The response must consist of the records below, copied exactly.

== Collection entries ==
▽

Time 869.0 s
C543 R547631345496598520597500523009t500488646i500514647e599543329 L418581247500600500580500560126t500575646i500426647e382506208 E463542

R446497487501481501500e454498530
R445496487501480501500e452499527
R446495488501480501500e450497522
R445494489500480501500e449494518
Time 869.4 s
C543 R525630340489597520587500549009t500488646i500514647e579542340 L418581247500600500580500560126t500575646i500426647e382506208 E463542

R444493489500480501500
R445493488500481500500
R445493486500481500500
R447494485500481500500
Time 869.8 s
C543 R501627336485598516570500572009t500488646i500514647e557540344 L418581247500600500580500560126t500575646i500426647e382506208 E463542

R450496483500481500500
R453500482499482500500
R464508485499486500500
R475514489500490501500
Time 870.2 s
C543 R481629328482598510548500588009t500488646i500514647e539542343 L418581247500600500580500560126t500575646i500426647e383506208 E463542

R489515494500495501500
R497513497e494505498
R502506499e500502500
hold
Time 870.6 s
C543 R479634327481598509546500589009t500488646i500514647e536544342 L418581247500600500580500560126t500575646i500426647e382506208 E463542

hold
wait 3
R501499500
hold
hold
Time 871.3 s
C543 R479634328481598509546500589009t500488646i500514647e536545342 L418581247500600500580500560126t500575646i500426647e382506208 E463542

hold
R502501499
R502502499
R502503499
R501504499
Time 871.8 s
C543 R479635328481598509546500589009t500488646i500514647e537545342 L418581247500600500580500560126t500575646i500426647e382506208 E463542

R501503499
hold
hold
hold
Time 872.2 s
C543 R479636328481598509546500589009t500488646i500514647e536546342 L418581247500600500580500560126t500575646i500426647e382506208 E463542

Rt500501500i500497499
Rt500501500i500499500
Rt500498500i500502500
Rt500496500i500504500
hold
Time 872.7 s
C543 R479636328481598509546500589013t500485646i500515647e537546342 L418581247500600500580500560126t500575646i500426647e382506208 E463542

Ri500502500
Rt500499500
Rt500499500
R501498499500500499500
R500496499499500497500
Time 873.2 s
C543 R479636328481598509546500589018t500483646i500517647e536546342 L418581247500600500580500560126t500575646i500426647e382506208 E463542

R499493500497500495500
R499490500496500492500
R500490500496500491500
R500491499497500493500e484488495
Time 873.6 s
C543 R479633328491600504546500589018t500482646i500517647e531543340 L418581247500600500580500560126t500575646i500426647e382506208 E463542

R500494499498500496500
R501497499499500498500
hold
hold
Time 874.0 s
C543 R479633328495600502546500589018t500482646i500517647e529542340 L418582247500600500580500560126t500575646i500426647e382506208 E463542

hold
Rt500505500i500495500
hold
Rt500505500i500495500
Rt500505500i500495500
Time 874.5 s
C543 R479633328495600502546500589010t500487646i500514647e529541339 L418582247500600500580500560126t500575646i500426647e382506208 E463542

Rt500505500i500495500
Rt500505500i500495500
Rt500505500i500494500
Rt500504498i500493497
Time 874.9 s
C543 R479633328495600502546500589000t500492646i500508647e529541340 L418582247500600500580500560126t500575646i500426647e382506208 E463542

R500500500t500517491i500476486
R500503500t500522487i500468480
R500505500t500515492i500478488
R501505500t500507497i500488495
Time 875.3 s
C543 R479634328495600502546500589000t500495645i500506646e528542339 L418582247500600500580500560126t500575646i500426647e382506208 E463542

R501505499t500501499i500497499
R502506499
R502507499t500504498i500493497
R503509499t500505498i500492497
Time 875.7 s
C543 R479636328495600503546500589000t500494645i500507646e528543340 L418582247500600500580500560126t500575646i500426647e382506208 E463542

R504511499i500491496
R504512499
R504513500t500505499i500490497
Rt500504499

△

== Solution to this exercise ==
Time 869.0 s
C543 R547631345496598520597500523009t500488646i500514647e599543329 L418581247500600500580500560126t500575646i500426647e382506208 E463542

R446497487501481501500e454498530
R445496487501480501500e452499527
R446495488501480501500e450497522
R445494489500480501500e449494518
Time 869.4 s
C543 R525630340489597520587500549009t500488646i500514647e579542340 L418581247500600500580500560126t500575646i500426647e382506208 E463542

R444493489500480501500
R445493488500481500500
R445493486500481500500
R447494485500481500500
Time 869.8 s
C543 R501627336485598516570500572009t500488646i500514647e557540344 L418581247500600500580500560126t500575646i500426647e382506208 E463542

R450496483500481500500
R453500482499482500500
R464508485499486500500
R475514489500490501500
Time 870.2 s
C543 R481629328482598510548500588009t500488646i500514647e539542343 L418581247500600500580500560126t500575646i500426647e383506208 E463542

R489515494500495501500
R497513497e494505498
R502506499e500502500
hold
Time 870.6 s
C543 R479634327481598509546500589009t500488646i500514647e536544342 L418581247500600500580500560126t500575646i500426647e382506208 E463542

hold
wait 3
R501499500
hold
hold
Time 871.3 s
C543 R479634328481598509546500589009t500488646i500514647e536545342 L418581247500600500580500560126t500575646i500426647e382506208 E463542

hold
R502501499
R502502499
R502503499
R501504499
Time 871.8 s
C543 R479635328481598509546500589009t500488646i500514647e537545342 L418581247500600500580500560126t500575646i500426647e382506208 E463542

R501503499
hold
hold
hold
Time 872.2 s
C543 R479636328481598509546500589009t500488646i500514647e536546342 L418581247500600500580500560126t500575646i500426647e382506208 E463542

Rt500501500i500497499
Rt500501500i500499500
Rt500498500i500502500
Rt500496500i500504500
hold
Time 872.7 s
C543 R479636328481598509546500589013t500485646i500515647e537546342 L418581247500600500580500560126t500575646i500426647e382506208 E463542

Ri500502500
Rt500499500
Rt500499500
R501498499500500499500
R500496499499500497500
Time 873.2 s
C543 R479636328481598509546500589018t500483646i500517647e536546342 L418581247500600500580500560126t500575646i500426647e382506208 E463542

R499493500497500495500
R499490500496500492500
R500490500496500491500
R500491499497500493500e484488495
Time 873.6 s
C543 R479633328491600504546500589018t500482646i500517647e531543340 L418581247500600500580500560126t500575646i500426647e382506208 E463542

R500494499498500496500
R501497499499500498500
hold
hold
Time 874.0 s
C543 R479633328495600502546500589018t500482646i500517647e529542340 L418582247500600500580500560126t500575646i500426647e382506208 E463542

hold
Rt500505500i500495500
hold
Rt500505500i500495500
Rt500505500i500495500
Time 874.5 s
C543 R479633328495600502546500589010t500487646i500514647e529541339 L418582247500600500580500560126t500575646i500426647e382506208 E463542

Rt500505500i500495500
Rt500505500i500495500
Rt500505500i500494500
Rt500504498i500493497
Time 874.9 s
C543 R479633328495600502546500589000t500492646i500508647e529541340 L418582247500600500580500560126t500575646i500426647e382506208 E463542

R500500500t500517491i500476486
R500503500t500522487i500468480
R500505500t500515492i500478488
R501505500t500507497i500488495
Time 875.3 s
C543 R479634328495600502546500589000t500495645i500506646e528542339 L418582247500600500580500560126t500575646i500426647e382506208 E463542

R501505499t500501499i500497499
R502506499
R502507499t500504498i500493497
R503509499t500505498i500492497
Time 875.7 s
C543 R479636328495600503546500589000t500494645i500507646e528543340 L418582247500600500580500560126t500575646i500426647e382506208 E463542

R504511499i500491496
R504512499
R504513500t500505499i500490497
Rt500504499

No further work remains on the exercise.